LOS ANGELES — From the moment an employee comes back to work at the old "L.A. Law" building in downtown Los Angeles, almost everything will be touch-free.

Once they arrive at the parking garage, an employee would need to wave or flash a key card at a dispenser to enter.


What You Need To Know

  • Coretrust Capital Partners spent $2 million upgrading the "L.A. Law" building as part of an effort to lure workers back to the office 

  • The upgrades include a new air and water filtration system and a germ-killing robot

  • The coronavirus pandemic and subsequent shutdown orders had a significant impact on the commercial office sector 

  • With states reopening and vaccinations up, building owners nationwide are upgrading their buildings to bring workers back

Inside the lobby, an elevator with only a few buttons will whisk them directly to their desired floor.

Employees and visitors will also experience the building's upgraded air filtration system inside the ducts that pump fresh air in all 48 floors and sterilize airborne bio-contaminants.

At night, and occasionally during the day, maintenance workers will roll out a six-foot 90-pound cylinder-shaped robot that looks like a huge lamp with tube lights on rollers to disinfect common areas and meeting rooms.

"We've done a lot of things to this building to address our tenants' and their employees' health and wellness," said Thomas Ricci, a founding and managing principal of Coretrust Capital Partners, the owner of the FourFortyFour Tower at 444 S. Flower St. in downtown's financial district.
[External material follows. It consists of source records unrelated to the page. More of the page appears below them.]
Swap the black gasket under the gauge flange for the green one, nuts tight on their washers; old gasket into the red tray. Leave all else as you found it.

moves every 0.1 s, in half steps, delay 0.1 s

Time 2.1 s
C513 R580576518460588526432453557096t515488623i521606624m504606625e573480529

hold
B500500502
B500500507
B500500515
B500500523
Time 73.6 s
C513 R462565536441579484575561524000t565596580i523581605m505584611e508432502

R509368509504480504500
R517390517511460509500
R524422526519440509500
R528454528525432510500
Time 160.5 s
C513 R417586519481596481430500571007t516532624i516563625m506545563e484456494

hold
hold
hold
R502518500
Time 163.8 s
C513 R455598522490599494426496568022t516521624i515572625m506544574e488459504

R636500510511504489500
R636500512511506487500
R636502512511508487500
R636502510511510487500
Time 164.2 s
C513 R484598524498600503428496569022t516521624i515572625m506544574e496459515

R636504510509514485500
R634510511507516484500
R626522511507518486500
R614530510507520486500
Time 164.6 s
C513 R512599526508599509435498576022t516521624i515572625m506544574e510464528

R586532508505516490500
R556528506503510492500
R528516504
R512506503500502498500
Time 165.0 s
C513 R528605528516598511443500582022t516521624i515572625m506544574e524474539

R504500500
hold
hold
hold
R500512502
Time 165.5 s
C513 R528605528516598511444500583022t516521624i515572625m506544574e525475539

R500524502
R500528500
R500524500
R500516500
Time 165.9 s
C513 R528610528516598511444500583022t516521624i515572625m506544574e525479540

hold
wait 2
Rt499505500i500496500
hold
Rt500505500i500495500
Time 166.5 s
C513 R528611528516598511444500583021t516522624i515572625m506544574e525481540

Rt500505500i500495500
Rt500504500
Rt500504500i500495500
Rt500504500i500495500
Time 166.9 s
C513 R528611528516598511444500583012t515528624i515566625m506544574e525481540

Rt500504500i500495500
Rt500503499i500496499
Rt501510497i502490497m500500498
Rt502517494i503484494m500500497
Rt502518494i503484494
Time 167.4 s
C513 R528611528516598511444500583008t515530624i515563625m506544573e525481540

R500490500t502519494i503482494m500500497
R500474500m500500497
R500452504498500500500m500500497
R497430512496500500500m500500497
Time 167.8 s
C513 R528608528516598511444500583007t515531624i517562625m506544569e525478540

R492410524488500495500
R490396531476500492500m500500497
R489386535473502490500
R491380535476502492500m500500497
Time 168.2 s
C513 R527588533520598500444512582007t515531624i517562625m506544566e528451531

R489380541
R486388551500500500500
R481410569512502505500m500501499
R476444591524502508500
Coretrust has owned the building since 2016.

As California gets ready to reopen in June, office owners and landlords prepare their properties for when tenants and their employees come back to the office.

Coretrust is the latest office building owner that has upgraded and enhanced its buildings to make them safe and healthy for its tenants and visitors in response to the coronavirus pandemic.

Granite Properties put down a $10 million investment to retrofit and enhance their office buildings across the nation, including ones in Los Angeles and Orange counties. Other building owners nationwide are doing the same.

The upgrades are seen as a way to lure workers back to the office.

The pandemic significantly impacted office building owners. Last year, state and local governments implemented mandatory stay-at-home orders that vacated buildings and forced nonessential employees to work from home or remotely.

The stay-at-home order left many buildings, especially in usually busy downtowns, eerily empty.

Building owners continued to collect rent from long-term tenants, but overall, new office leases have stalled as businesses rethink their office-space strategy.

The FourFortyBuilding, best known as the fictional headquarters of the 1980s legal television drama "L.A. Law," is 80% leased but only 15% occupied.

But with vaccinations up, the pandemic waning and the state reopening fully in June, commercial building owners are ready to welcome tenants — and their remote workers — back to their office. 

Coretrust spent about $2 million upgrading the Los Angeles office building. In total, the company invested more than $5 million in the past 15 months to boost their offices in downtown Los Angeles, Pasadena and Philadelphia, Ricci said.

Their buildings now feature new medical-grade indoor air quality, an air purifier inside the elevators, automatic doors, touchless garage entry, touchless restroom fixtures, better water quality and more outdoor spaces.

Coretrust also gives tenants an option to remove windows within their office space to create a new air terrace.

"What we've done is introduce an environment that's going to make employees more efficient, employers happier," said John Sischo, founding and managing principal at Coretrust.

The world has changed, Sischo said.

Employees are fearful of getting back to work, and they need to know that they will not get sick, he said.

"If there is technology available that I can do this for them and it's already happening, I'm going to do it," Sischo said.

One of their main tools for keeping their building safe and assure tenants is Ubtech Robotics' Adibots.

The Adibots, which stand about six feet tall and weigh 90 pounds, feature UVC technology. The stationary robots are rolled into a room and emit UVC radiation that disinfects and deactivates the DNA and RNA of pathogens, said John Rhee, Ubtech's general manager of North America. Disinfecting a 1,000-square-foot room takes about three minutes.

According to the FDA, UVC radiation has been shown to destroy the SARS-Coronavirus, the predecessor of COVID-19, and "may also be effective in inactivating the SARS-CoV-2 virus, which is the virus that causes the COVID-19."

Coretrust has leased three Adibots, costing about $15 a day each, Rhee and Ricci said.

"Our plan is to deploy these at high-touch areas and restrooms at night," Ricci said. "We would offer it to our tenants as a service that we can come into their suite at night and do disinfection once a week or a once a month, whatever."

So far, Coretrust officials said since publicizing their new buildings' safety features, they've received an uptick of tours and leasing inquiries.

The goal, Ricci said, is to assure tenants and their employees that the building is safe.

"We always treat our customers first," he said. "They are our most important asset. It's not the buildings. It's the tenants that walk in here that give the buildings their value. Everything that we can do to give them that level of comfort that we've taken their concerns seriously and taken steps to alleviate those concerns, those are the steps that we've taken."